Really slow global Memory read can't compiler hide low bandwidth?

Hello everybody,

i have a quite small routine which shall convert an array of unsigned short values to a complex array. The imaginary part is filled with 0.

I read in another thread that someone needed about 2 ms to read 16mb of unsigned chars.

But my code is really really slow… it takes about 1 second to convert less than 400 blocks of deata, each containing 256k elements. All data was allocated via cublasAlloc so it should be aligned well. I also tried to use a texture of ushort2 values but it didn’t help (thought this might avoid bank conflicts).

but if i dont write back the data to global memory, the time is about 10 ms. So the global memory writes need all the performance.

Any ideas how to avoid this?

texture<unsigned short, 1, cudaReadModeElementType> usTex;

__global__ void uShortToComplex_Kernel (float *dataOut, int width, int height){

  

	int offset = blockIdx.x * width + threadIdx.x;	

	dataOut[offset<<1] = tex1Dfetch (usTex, offset);

	dataOut[(offset + 1)<<1] = 0;  

	__syncthreads();  

}
extern "C" void uShortToComplex (float *data, float *dataOut, int width, int height){

	cudaBindTexture (0, usTex, data, width * height * sizeof (float));

	uShortToComplex_Kernel<<<height, width>>> (dataOut, width, height);

	cudaUnbindTexture (usTex);

}

Thank you,

xlro

I bet __syncthreads() is killing your performance. Instead of that you should restructure your program in a way each thread will write an unique memory adress ( so multiple threads won’t collide writing the same value )…
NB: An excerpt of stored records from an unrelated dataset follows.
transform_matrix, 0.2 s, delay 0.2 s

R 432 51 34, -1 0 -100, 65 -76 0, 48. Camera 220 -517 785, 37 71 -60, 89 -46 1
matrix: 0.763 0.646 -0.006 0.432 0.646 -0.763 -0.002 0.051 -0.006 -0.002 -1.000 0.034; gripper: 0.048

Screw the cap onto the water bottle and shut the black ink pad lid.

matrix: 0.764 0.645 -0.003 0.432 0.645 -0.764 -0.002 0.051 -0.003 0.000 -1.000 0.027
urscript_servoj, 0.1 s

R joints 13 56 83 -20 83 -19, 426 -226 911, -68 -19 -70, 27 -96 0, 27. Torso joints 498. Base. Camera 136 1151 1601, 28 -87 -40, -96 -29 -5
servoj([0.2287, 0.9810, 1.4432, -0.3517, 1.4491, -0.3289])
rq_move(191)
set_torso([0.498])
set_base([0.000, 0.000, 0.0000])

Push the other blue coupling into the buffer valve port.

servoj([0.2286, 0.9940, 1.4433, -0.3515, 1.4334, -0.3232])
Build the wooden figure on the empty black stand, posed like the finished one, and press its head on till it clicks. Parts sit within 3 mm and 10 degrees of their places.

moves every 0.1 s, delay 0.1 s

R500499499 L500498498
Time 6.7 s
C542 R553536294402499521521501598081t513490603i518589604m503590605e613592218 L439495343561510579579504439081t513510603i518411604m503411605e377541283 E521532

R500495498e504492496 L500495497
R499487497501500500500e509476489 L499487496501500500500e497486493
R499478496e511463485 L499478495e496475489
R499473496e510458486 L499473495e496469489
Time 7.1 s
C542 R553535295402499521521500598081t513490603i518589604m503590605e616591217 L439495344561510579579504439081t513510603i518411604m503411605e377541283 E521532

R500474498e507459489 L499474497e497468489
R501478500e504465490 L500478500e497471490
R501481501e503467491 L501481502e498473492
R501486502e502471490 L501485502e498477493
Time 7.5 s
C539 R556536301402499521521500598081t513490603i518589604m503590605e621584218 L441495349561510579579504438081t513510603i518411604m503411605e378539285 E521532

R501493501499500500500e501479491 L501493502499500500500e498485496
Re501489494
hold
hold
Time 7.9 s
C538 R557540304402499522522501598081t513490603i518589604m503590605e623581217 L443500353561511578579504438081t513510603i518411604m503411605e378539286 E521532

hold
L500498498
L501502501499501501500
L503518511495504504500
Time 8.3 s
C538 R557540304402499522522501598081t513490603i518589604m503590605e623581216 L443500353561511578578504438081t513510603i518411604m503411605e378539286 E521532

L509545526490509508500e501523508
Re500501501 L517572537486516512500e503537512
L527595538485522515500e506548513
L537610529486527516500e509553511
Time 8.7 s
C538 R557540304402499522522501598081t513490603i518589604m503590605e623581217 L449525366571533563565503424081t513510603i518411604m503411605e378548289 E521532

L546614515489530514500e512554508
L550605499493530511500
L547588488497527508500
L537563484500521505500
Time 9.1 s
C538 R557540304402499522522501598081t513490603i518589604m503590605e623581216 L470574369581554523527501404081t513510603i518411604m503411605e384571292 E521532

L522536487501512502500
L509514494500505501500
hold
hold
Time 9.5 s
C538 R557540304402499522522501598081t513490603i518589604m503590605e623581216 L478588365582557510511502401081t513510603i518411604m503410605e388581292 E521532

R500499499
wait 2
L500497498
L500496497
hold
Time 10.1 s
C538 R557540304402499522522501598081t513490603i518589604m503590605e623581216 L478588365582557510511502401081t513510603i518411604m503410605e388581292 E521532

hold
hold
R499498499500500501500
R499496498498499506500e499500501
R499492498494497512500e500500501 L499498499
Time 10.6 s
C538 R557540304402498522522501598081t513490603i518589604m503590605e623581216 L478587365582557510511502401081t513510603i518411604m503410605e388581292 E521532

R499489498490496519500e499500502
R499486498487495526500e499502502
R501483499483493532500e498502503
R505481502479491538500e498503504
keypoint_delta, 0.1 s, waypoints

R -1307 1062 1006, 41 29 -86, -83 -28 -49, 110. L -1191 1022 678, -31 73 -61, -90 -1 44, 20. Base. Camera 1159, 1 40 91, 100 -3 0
It doesn’t appear that you’re “changing” anything in the loop that depends on other outcomes of the loop as such, to speed this up you need to:

Put the _syncthreads in your PROGRAM not in the kernel.

cast the ushort array to ushort4 and access it as ushort.x y z w and don’t use float, make a Complex type that is float2 as well.

Also, when I got the 2ms it’s from two allocated global memory areas, not from a texture.

Also, you know you don’t actually use the “height” you pass in ?

thanks for your replies!

i just changed some things and have two working versions of the code…

The times went down a little bit by using float4 and ushort4 (also tried the combinations ushort4-float2, ushort2-float). But another speedup would be really nice because the time is still much too large (0.75 seconds without texture and 0.70 seconds with texture).

the version without textures:

__global__ void uShortToComplex_Kernel (ushort4 * dataIn, float4 *dataOut, int width){

	int offset = blockIdx.x * width + threadIdx.x;

	

	ushort4 tmp =  dataIn[offset];

	

	float4 out1;

	out1.x = tmp.x;

	out1.y = 0;

	out1.z = tmp.y;

	out1.w = 0;

	float4 out2;

	out2.x = tmp.z;

	out2.y = 0;

	out2.z = tmp.w;

	out2.w = 0;

	dataOut[offset << 1] =  out1;

	dataOut[(offset << 1) + 1] = out2;

}

extern "C" void uShortToComplex (float *data, float *dataOut, int width, int height){

	uShortToComplex_Kernel<<<height, width / 4>>> ((ushort4 *) data, (float4 *) dataOut, width / 4);

}

and with textures:

texture<ushort4, 1, cudaReadModeElementType> usTex;

__global__ void uShortToComplex_Kernel (ushort4 * dataIn, float4 *dataOut, int width){

	int offset = blockIdx.x * width + threadIdx.x;

	

	ushort4 tmp = tex1Dfetch (usTex, offset);

	

	float4 out1;

	out1.x = tmp.x;

	out1.y = 0;

	out1.z = tmp.y;

	out1.w = 0;

	float4 out2;

	out2.x = tmp.z;

	out2.y = 0;

	out2.z = tmp.w;

	out2.w = 0;

	dataOut[offset << 1] = out1;

	dataOut[(offset << 1)+ 1] = out2;

}

extern "C" void uShortToComplex (float *data, float *dataOut, int width, int height){

	cudaBindTexture (0, usTex, data, width * height * sizeof (float));

	uShortToComplex_Kernel<<<height, width / 4>>> ((ushort4 *) data, (float4 *) dataOut, width / 4);

	cudaUnbindTexture (usTex);

}

replaced the “Kernel-call” by

uShortToComplex_Kernel<<<height, (width >> 2)>>> ((ushort4 *) data, (float4 *) dataOut, (width >> 2));

now both versions are 0.05 seconds faster

thought the compiler could optimize this?!?

coalescing again…
you should hard code a multiply-of-32 block size, write your result to shared memory, sync, and write things to global coalesced. it’s a 2x ~ 8x difference, but people so often overlook it

This one should be faster, because you should get both coalescent reads and writes :

__global__ void uShortToComplex_Kernel (ushort2 * dataIn, float4 *dataOut, int width){

	int offset = blockIdx.x * width + threadIdx.x;

	

	ushort2 tmp =  dataIn[offset];

	dataOut[offset] = float4(tmp.x, 0, tmp.y, 0);

}

extern "C" void uShortToComplex (ushort *dataIn, float *dataOut, int width, int height){

	uShortToComplex_Kernel<<<height, width / 2>>> ((ushort2 *) dataIn, (float4 *) dataOut, width / 2);

}

My 2cents words…